The HPT segment had operating income of $600,000 in the latest quarter, versus a sequential loss of $2.7 million. The sequential increase in the operating loss primarily resulted from lower revenues associated with lower industry rig counts.

“The adoption resistance we are experiencing today is reminiscent of the initial responses we had over 15 years ago,” when H&P rolled out its first super-spec FlexRigs with alternating current, or AC, drives, Lindsay said. E&Ps, however, want to adopt and use the high-tech software solutions “because of the value propositions they provide, like risk mitigation of parent-child well interference. These incremental investments in well performance and productivity on the front end will pay dividends over the entire life of the well for our customers.”

While U.S. land activity slowed, the international markets are gaining traction, contract-wise.
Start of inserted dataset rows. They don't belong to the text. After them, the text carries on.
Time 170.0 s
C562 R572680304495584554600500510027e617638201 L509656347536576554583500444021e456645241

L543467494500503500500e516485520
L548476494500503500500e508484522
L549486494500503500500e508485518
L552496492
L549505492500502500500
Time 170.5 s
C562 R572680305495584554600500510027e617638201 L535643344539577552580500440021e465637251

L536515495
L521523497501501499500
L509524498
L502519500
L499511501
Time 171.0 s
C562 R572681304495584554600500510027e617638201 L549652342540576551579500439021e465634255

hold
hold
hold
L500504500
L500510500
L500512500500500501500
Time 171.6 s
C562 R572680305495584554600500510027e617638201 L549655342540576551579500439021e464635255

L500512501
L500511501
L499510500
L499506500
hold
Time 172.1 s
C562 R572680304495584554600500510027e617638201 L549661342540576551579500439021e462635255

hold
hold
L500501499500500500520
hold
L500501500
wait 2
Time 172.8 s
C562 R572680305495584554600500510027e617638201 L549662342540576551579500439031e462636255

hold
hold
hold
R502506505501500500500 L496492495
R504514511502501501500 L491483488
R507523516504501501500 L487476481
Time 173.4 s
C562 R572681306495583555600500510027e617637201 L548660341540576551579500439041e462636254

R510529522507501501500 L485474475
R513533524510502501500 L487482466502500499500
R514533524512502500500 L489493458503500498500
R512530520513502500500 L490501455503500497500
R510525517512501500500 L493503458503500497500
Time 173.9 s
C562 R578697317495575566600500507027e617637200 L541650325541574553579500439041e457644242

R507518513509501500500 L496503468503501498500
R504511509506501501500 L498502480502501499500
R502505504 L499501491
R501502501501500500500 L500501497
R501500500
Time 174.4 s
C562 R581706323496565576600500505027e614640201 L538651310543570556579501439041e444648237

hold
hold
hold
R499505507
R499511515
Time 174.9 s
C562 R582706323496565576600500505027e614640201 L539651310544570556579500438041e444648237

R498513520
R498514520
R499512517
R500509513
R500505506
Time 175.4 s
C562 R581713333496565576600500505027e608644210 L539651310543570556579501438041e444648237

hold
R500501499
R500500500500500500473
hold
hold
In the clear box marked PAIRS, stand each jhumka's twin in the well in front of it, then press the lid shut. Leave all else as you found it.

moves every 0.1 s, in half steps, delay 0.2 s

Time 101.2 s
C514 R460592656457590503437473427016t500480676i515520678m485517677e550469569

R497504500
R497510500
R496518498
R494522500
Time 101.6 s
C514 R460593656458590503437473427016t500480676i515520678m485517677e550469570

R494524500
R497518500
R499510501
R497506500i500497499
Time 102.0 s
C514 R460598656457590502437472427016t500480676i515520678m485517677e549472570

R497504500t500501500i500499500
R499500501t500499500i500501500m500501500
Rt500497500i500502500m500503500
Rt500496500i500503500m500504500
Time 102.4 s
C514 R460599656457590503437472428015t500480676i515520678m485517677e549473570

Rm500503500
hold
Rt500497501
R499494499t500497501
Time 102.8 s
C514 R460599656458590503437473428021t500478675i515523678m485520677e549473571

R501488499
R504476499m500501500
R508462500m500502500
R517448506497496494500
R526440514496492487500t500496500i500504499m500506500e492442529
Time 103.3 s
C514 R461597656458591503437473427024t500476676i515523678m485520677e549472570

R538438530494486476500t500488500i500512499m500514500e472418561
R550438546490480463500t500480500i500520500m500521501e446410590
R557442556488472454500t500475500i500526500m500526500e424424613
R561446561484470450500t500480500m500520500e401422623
Revenue days in the international segment increased by 6% to 1,598, while the adjusted average rig margin/day decreased by $2,423 to $5,481.

In the offshore business, operating income decreased by $2.3 million sequentially to $2.8 million, while revenue days on H&P-owned platform rigs increased by 1%. The average rig margin/day fell by $4,960 sequentially to $7,460. Operating income from contracts on customer-owned platform rigs contributed around $2.2 million, compared with $2.0 million sequentially.

"The company executed well during a volatile quarter and finished the fiscal year generating approximately $196 million in cash flow from operations and roughly $142 million in free cash flow,” CFO Mark Smith said. “Looking out into fiscal 2020, we expect customers to remain disciplined with their spending behavior,” and H&P is basing its initial capital expenditure budget of $275-300 million on those projections.

In fiscal 1Q2020, U.S. land operations are forecast to see a sequential decrease of 5.5-6.5%, exiting the quarter at 187-197 active rigs.

“Average rig revenue/day expected to be down slightly to between $24,750-25,250 (excluding any impact from early termination revenue),” with average rig expenses/day of $14,350-14,850.

For the international segment, quarterly revenue days are expected to fall by around 2% sequentially, representing an average rig count of about 17 rigs in fiscal 1Q2020. Average rig margin/day is forecast to decrease to $3,000-4,000 from rig start-up costs in Abu Dhabi, Bahrain and Colombia.

In the offshore operations, revenue days in fiscal 1Q2020 are expected to fall sequentially by around 15%, representing an average rig count of five rigs. Average rig margin/day is forecast to climb quarter/quarter to $12,000-13,000. Management contracts expected to generate around $2 million in operating income.

Net income in fiscal 4Q2019 totaled $41 million (37 cents/share) on revenue of $649 million, compared with year-ago profits of $4.64 million (2 cents), on revenue of nearly $697 million.

In fiscal 2019, net losses totaled $34 million (minus 34 cents) on operating revenue of $2.8 billion. A one-time loss totaled $224 million (minus $2.09) related to impaired drilling equipment and spares driven by downsizing the Flex4 rig fleet. Fiscal 2018 net profits totaled almost $483 million ($4.49/share). Operating net cash was $856 million, versus $558 million in fiscal 2018.